Hawk shrugged unbothered, “easy come, easy go.”
Tag laughed, the VP was all about the emotion. Not.
They parted and Tag headed down to the gym. He needed to work out some of his aggression before he went to his place.
Three sparring partners later, sweat running down his face, he was still trying to reach peace.
One more round, he decided.
“You next, prospect.” He pointed, bouncing on his toes.
* * *
Marianna thought evading Tag would help clear her thoughts.
But it didn’t.
Not at all.
She craved him like a teen girl worshipped a popstar.

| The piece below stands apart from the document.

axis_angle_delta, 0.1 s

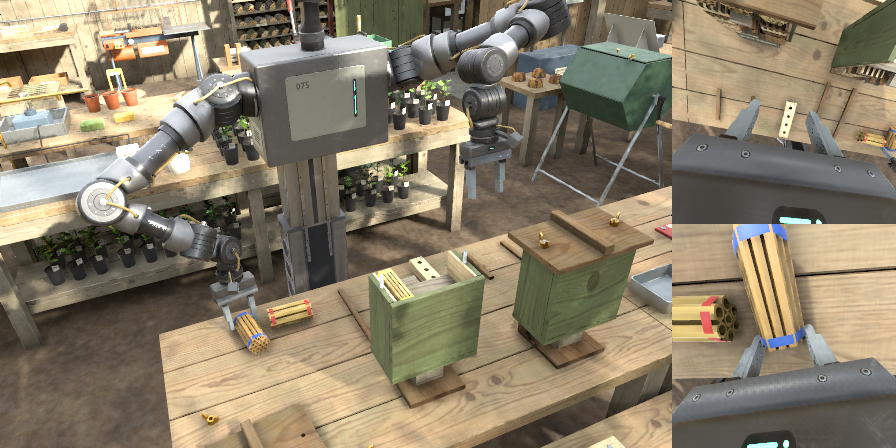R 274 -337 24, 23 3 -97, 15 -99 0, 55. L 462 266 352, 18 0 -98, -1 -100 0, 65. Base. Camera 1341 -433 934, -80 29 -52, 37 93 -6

For two days he prowled around her—silent as a ghost, like he was marking his territory.
She’d pissed him off by leaving.
Two days of awkward smiles before she scuttled off to work on invoices and gym upkeep.
Marianna still made sure he got his lunch and vitamin water.
Two days of Tag’s scent following her wherever she went.
It was pretty apparent she had no will of her own when he was around.
Craving his nearness and his calming influence.
When he was close she didn’t feel so alone.
As far as she could see, all Marianna had left was to take what Anatoly offered her.
That thought put vomit into her throat.
If it were just her, she’d rather die than do it. But this was for her children.
Every possibility had to be considered carefully.
Needing to apologize to Tag for her behavior, she came through the gym doors carrying a baggie of I’m sorry cookies she’d baked for him this morning, shivering from the frosty morning.